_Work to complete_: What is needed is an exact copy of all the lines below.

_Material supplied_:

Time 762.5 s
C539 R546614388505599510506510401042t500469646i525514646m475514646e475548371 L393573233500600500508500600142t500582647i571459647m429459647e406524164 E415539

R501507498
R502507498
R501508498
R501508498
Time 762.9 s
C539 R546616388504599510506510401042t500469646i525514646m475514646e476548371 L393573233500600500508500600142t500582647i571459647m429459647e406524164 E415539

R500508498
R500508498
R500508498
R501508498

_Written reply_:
Time 762.5 s
C539 R546614388505599510506510401042t500469646i525514646m475514646e475548371 L393573233500600500508500600142t500582647i571459647m429459647e406524164 E415539

R501507498
R502507498
R501508498
R501508498
Time 762.9 s
C539 R546616388504599510506510401042t500469646i525514646m475514646e476548371 L393573233500600500508500600142t500582647i571459647m429459647e406524164 E415539

R500508498
R500508498
R500508498
R501508498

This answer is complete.